I'm reading this thread in which the OP asked if the following statement is true, i.e.,
Let $f$ be a non-negative measurable function and suppose that $f\in L^p(\Bbb R^n)$, then for any $\delta \gt 0$ there exists a non-negative continuous function with compact support, note as $h_\delta$, such that
(1) $\int |f(x)|^p dx – \delta^p \le \int|h_\delta(x)|^pdx$ and
(2) $h_\delta(x)\le f(x)$ for a.e. $x\in \Bbb R^n$.
Then @geetha290krm commented that
Take $f$ to the characteristic function of a fat Cantor set for a counter-example. In this case $h_\delta \equiv 0$.
I'm trying to formalize @geetha290krm's idea as follows.
Let $\lambda$ be the Lebesgue measure on $E := [0, 1]$. We work with $L_1 (E, \lambda, \mathbb R_{\ge 0})$. Let $C$ be the fat Cantor set.

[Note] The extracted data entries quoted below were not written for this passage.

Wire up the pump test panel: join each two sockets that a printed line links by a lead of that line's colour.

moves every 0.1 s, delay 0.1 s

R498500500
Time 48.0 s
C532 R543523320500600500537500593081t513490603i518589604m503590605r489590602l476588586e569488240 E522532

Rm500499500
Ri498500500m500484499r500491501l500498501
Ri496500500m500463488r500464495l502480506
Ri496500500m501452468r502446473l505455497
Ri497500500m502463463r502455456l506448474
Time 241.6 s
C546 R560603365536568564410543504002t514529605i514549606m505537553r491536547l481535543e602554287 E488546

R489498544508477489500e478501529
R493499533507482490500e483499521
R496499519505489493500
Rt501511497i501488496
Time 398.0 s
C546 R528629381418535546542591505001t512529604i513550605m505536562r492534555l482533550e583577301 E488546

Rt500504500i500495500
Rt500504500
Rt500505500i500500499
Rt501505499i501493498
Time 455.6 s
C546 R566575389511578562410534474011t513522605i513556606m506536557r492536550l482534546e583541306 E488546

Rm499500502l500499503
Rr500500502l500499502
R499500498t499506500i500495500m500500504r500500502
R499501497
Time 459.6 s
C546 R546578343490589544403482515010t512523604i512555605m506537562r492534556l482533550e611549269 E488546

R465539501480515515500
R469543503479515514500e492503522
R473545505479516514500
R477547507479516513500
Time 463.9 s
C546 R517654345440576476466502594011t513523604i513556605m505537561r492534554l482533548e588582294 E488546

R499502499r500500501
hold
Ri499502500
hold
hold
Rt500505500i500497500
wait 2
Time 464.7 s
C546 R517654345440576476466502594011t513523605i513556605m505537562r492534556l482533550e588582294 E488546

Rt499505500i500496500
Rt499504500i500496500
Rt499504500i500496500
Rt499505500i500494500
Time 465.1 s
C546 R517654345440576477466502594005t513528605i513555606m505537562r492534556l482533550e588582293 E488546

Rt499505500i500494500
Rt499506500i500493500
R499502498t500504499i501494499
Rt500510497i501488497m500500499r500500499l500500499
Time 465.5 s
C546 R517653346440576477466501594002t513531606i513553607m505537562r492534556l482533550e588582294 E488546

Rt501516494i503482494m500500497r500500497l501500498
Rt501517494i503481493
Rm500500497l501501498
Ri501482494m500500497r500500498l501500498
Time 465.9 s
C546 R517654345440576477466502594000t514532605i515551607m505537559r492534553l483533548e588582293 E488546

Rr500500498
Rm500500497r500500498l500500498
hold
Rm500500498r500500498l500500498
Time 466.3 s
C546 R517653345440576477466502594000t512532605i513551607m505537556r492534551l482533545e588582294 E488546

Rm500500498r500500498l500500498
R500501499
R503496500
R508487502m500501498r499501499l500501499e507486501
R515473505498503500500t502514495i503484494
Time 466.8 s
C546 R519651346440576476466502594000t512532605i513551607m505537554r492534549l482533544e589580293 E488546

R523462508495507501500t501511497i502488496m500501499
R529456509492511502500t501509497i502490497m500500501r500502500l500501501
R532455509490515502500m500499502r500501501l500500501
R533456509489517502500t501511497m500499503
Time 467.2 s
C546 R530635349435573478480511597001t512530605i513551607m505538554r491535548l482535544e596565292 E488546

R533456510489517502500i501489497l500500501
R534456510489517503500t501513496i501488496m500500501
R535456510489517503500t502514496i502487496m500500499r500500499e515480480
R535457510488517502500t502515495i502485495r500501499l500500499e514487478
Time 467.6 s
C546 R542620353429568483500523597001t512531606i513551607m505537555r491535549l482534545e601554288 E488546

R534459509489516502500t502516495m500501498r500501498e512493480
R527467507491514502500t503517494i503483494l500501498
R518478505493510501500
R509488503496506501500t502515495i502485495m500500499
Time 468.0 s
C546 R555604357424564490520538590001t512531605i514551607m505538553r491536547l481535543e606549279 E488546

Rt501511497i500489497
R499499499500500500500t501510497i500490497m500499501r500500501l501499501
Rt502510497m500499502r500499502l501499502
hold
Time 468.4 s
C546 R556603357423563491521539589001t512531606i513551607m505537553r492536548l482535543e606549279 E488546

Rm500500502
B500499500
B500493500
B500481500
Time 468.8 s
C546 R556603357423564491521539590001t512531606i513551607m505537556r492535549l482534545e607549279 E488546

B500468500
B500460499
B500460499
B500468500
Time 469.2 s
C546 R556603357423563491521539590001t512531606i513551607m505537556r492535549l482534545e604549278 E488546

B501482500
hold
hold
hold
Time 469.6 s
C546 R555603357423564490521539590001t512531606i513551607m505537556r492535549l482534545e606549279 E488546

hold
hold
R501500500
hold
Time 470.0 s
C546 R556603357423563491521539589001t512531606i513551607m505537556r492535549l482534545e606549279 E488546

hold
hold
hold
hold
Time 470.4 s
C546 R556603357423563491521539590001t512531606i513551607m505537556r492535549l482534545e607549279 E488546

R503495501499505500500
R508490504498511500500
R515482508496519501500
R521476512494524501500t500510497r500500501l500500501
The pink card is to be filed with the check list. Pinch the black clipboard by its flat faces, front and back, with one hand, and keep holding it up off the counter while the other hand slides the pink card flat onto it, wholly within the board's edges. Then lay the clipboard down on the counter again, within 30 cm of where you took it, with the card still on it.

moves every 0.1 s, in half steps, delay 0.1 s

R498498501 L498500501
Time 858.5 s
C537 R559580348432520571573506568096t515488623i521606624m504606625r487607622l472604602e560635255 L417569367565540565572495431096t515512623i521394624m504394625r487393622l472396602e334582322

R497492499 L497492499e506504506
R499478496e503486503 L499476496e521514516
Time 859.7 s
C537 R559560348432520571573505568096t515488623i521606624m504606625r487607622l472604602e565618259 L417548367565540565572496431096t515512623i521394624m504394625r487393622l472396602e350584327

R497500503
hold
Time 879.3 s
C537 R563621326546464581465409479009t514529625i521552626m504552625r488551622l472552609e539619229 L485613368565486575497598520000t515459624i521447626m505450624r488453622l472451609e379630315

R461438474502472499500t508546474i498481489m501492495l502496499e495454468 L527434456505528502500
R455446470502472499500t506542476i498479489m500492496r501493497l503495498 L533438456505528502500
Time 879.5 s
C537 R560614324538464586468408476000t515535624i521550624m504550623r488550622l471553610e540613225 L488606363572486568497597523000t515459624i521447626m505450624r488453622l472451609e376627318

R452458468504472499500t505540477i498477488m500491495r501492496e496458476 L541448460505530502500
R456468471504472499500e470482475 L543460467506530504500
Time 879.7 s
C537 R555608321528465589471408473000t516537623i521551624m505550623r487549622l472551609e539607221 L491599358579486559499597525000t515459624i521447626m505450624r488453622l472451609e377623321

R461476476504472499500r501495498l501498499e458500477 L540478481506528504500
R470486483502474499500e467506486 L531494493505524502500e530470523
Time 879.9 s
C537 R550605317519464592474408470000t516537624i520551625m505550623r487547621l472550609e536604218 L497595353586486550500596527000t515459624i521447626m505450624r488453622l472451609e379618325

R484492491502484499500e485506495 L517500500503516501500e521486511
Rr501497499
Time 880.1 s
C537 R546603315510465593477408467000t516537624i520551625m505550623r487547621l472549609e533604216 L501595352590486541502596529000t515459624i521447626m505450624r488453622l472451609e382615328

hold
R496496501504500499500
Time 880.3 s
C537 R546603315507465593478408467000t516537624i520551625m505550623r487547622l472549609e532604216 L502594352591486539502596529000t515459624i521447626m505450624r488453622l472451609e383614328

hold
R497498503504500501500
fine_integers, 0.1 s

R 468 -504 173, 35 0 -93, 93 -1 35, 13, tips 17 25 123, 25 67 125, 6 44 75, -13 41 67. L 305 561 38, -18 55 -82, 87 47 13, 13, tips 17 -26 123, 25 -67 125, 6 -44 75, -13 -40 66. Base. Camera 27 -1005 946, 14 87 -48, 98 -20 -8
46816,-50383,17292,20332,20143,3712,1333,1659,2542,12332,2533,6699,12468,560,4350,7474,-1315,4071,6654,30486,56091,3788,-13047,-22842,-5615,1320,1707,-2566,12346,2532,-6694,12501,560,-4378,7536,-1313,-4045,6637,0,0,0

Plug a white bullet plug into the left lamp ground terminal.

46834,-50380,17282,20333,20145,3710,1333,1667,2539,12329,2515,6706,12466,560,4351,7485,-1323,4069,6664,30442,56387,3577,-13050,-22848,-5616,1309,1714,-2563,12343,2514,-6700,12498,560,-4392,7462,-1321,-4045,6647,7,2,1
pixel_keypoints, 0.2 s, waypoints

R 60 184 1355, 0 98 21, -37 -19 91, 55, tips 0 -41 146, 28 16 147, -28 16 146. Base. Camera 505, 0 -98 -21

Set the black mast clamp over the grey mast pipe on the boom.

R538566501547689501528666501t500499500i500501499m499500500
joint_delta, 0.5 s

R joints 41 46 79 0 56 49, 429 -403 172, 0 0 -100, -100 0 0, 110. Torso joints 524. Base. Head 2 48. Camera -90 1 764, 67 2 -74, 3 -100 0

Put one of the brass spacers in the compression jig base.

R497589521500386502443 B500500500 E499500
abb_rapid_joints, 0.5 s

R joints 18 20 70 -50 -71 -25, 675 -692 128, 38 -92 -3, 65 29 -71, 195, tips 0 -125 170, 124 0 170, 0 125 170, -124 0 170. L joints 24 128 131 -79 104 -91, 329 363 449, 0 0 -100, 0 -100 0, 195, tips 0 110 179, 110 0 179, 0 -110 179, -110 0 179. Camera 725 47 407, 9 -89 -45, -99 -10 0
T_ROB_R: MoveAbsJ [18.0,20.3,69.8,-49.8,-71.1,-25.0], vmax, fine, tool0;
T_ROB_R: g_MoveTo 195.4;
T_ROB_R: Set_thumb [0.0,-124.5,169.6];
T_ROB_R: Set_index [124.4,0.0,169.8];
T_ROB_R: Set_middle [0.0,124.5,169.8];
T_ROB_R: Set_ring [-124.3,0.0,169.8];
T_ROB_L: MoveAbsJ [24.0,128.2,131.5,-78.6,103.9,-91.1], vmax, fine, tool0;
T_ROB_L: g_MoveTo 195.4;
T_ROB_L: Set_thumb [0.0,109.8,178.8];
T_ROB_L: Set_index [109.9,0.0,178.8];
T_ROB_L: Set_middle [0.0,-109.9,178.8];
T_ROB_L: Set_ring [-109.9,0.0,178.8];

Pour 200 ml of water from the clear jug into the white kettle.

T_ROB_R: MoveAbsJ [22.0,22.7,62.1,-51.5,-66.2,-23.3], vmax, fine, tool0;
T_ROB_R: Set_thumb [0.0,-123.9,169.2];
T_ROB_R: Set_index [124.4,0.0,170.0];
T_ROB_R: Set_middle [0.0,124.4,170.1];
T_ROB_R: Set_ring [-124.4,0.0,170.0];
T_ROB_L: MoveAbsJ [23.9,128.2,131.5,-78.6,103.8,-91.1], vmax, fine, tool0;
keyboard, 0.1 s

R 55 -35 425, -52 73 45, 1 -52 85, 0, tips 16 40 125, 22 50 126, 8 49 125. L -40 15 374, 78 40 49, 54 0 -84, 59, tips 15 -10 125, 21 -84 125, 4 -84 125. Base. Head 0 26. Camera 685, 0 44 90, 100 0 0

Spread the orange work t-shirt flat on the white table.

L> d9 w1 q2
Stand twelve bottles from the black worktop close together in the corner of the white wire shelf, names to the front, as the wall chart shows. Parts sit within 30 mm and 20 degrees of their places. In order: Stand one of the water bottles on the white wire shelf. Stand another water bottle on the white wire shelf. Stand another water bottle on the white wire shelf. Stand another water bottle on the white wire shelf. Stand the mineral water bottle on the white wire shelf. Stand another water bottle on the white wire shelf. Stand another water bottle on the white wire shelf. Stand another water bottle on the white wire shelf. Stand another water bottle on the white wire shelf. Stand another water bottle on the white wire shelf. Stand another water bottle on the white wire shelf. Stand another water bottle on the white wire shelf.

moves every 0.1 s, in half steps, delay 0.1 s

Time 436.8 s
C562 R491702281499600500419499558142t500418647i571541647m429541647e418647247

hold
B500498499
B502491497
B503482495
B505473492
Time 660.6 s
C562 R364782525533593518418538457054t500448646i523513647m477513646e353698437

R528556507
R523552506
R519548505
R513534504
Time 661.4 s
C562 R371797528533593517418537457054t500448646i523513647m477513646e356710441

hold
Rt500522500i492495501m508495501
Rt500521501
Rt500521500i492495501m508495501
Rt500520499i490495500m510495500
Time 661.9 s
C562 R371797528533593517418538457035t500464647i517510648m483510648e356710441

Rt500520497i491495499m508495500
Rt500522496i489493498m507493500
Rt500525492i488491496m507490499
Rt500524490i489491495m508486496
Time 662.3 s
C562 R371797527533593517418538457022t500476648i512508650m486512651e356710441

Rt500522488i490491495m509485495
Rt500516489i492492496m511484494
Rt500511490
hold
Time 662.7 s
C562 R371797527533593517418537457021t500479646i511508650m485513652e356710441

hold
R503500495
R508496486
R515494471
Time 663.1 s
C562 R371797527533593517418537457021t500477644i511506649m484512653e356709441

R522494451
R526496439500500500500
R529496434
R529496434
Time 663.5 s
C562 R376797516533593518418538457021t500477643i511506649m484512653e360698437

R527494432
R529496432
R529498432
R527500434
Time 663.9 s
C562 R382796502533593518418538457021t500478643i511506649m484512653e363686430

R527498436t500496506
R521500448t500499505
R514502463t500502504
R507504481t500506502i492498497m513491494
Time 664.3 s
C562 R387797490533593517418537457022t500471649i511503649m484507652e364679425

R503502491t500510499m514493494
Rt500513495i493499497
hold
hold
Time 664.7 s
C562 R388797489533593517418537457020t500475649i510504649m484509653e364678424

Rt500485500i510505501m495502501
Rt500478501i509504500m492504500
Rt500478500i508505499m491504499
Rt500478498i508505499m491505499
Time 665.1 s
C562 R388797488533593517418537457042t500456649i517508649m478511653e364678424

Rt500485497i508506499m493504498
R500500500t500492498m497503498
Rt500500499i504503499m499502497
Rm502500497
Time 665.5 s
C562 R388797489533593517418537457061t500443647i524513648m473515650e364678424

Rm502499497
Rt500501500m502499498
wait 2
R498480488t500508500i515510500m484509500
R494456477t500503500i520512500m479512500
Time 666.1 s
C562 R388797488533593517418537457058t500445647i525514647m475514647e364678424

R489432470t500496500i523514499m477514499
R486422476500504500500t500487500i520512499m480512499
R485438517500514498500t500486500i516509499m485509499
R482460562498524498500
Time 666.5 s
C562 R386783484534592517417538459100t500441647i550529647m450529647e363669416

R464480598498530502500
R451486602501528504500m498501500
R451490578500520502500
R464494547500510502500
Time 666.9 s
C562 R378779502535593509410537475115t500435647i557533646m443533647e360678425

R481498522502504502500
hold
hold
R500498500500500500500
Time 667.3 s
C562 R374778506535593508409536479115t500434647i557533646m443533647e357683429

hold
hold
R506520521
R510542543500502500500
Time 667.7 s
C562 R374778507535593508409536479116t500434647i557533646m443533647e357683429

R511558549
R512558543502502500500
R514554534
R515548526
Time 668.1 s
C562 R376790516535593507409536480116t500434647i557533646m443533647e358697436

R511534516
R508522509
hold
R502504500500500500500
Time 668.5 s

Then $\lambda(C)>0$. Let $f := 1_C$. Then $f=0$ on $E \setminus C$. Because $h_\delta (x) \le f (x)$ for $\lambda$-a.e. $x \in E$, there is a $\lambda$-null subset $N$ of $E$ such that $h_\delta \le f$ on $E \setminus N$. It follows that $h_\delta = 0$ on $E \setminus (C\cup N)$ and thus on $E \setminus (\overline C \cup N)$. Because $h_\delta$ is continuous, we get $h_\delta=0$ on $\overline{E \setminus (\overline C \cup N)}$. Because $C$ is nowhere dense, we get
$$
\overline{E \setminus \overline C} = E
\quad \text{and thus} \quad
\lambda \left ( \overline{E \setminus \overline C} \right ) = 1.
$$
To show that $h_\delta=0$ $\lambda$-a.e., it suffices to show that
$$
\lambda \left ( \overline{E \setminus (\overline C \cup N)} \right ) = 1.
$$
Then I got stuck. Could you elaborate how finish the proof?
Best Answer
Adding some details to my comment above:
If a continuous function is positive at a point it is positive in an open interval $I$ containing that point.
Thus, as noted in a comment by the OP, it suffices to show that an open interval $I$ is not contained in the union $C \cup N$, where $C$ is a fat Cantor set and $N$ is a Lebesgue null set.
Now $I \setminus C$ is nonempty and open, so it contains an open interval $J$, which cannot be covered by $N$.